In 2015, then-pharma executive Martin Shkreli made multiple headlines. The first was when he raised the cost of the HIV drug Daraprim, from $13.50 to $750 tablet. This was a price increase by an incredible 5,000 percent. People were justifiably mad, and maybe most of the common population of the country didn’t feel too bad for the man when he was sentenced to 7 years in prison due to securities fraud in 2018.
What makes Shkreli a story for music journalists around the world is the other headline he made in 2015. He bought the one of a kind, meaning the only copy in existence, Wu Tang album Once Upon A Time In Shaolin. Reportedly he bought the rare album for $2 million.
In a 2016 stunt, Shkreli then promised to release the album to the public, for free, if Trump won the 2016 election. Well, Trump won and Shkreli didn’t release anything from his rare private collection. He claims he couldn’t legally release the recordings. He ultimately recorded himself playing the album.
After being arrested, charged and convicted of securities fraud in 2018, the ruling ordered Shkreli to forfeit all valuable assets “in order to fulfill $7.36 million forfeiture judgment,” according to Pitchfork. This included the highly valuable LP by the hip hop group and a unique copy of Lil Wayne’s unfinished and never released album Tha Carter V. The albums then became government property and the fate of these ultra rare albums were unknown.
Now, 3 years after the court ruling, the government sold Once Upon A Time In Shaolin for an undisclosed amount of money to an anonymous buyer. Pitchfork explains that this was part of the contract with the buyer, that no specifics will be released.

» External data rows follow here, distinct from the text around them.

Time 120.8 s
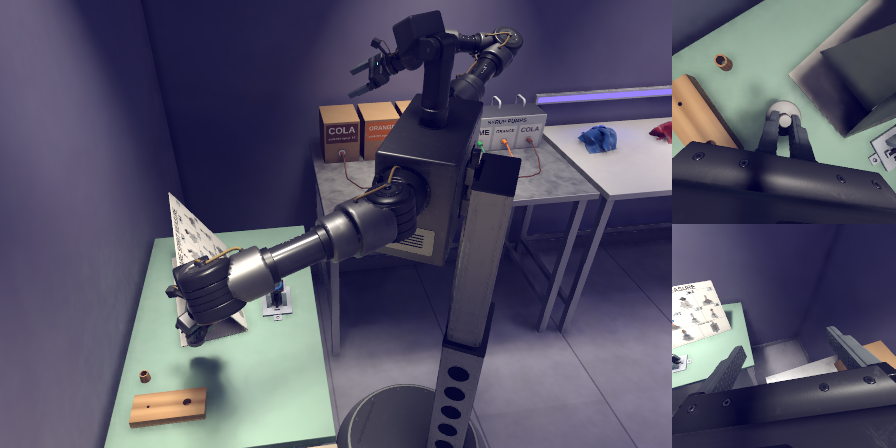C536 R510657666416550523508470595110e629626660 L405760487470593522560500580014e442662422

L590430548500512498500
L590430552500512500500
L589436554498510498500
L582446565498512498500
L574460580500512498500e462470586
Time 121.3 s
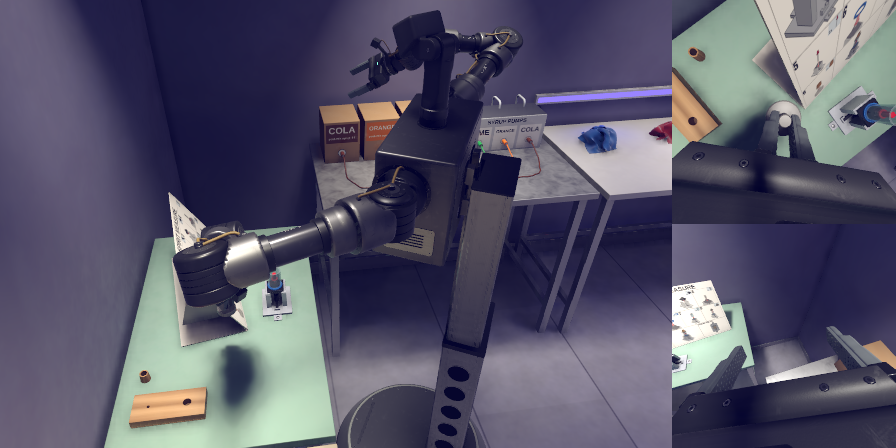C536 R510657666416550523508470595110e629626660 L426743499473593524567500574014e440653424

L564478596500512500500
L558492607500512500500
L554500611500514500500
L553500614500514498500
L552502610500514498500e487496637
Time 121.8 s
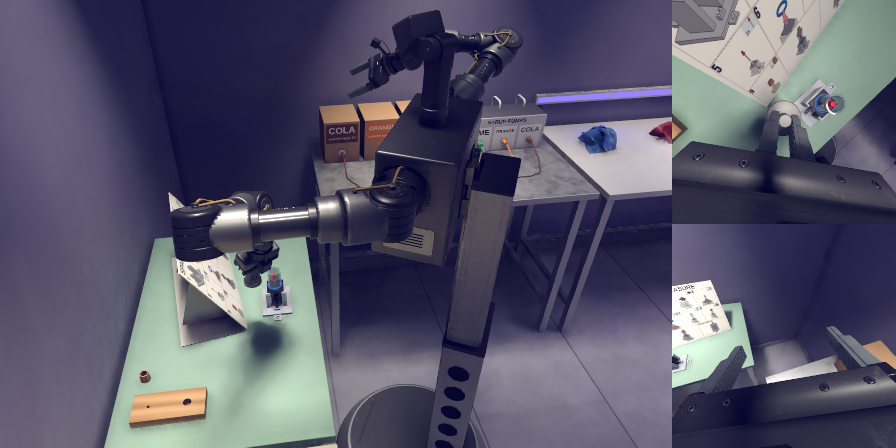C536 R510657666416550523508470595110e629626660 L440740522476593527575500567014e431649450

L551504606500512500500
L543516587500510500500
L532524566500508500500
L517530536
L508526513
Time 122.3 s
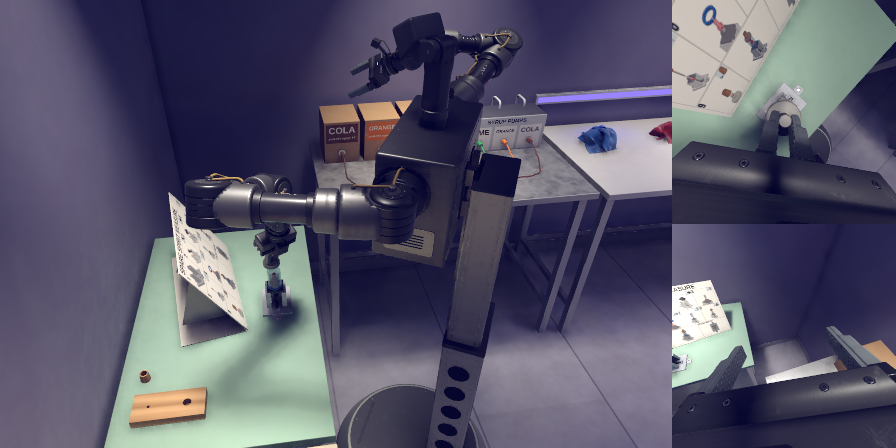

Before his sentencing, the disgraced drug executive planned on selling the album himself and Wu Tang’s leader RZA actually planned on buying it once it would eBay, but a contract made during the initial sale prohibited the rapper from doing so.
RZA said in a 2015 statement, “The sale of ‘Once Upon a Time in Shaolin’ was agreed upon in May, well before Martin Shkreli’s [sic] business practices came to light. We decided to give a significant portion of the proceeds to charity.” He also compares the album sale with the sale of a Picasso painting, while they might be copies of the painting, this one person will always have the true original, which is also the case with the album.